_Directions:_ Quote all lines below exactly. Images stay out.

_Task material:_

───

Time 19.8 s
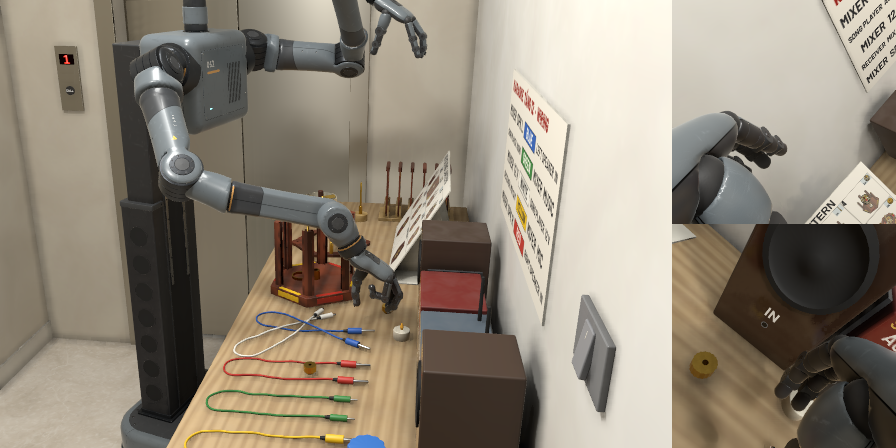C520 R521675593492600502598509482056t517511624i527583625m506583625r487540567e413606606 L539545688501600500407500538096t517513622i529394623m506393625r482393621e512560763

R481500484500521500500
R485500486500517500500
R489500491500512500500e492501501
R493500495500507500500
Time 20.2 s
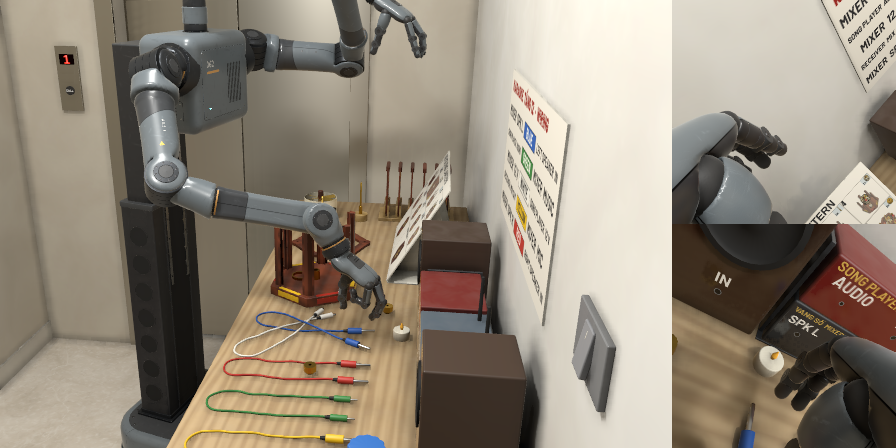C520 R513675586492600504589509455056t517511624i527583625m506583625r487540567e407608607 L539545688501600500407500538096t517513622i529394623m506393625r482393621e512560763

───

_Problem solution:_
Time 19.8 s
C520 R521675593492600502598509482056t517511624i527583625m506583625r487540567e413606606 L539545688501600500407500538096t517513622i529394623m506393625r482393621e512560763

R481500484500521500500
R485500486500517500500
R489500491500512500500e492501501
R493500495500507500500
Time 20.2 s
C520 R513675586492600504589509455056t517511624i527583625m506583625r487540567e407608607 L539545688501600500407500538096t517513622i529394623m506393625r482393621e512560763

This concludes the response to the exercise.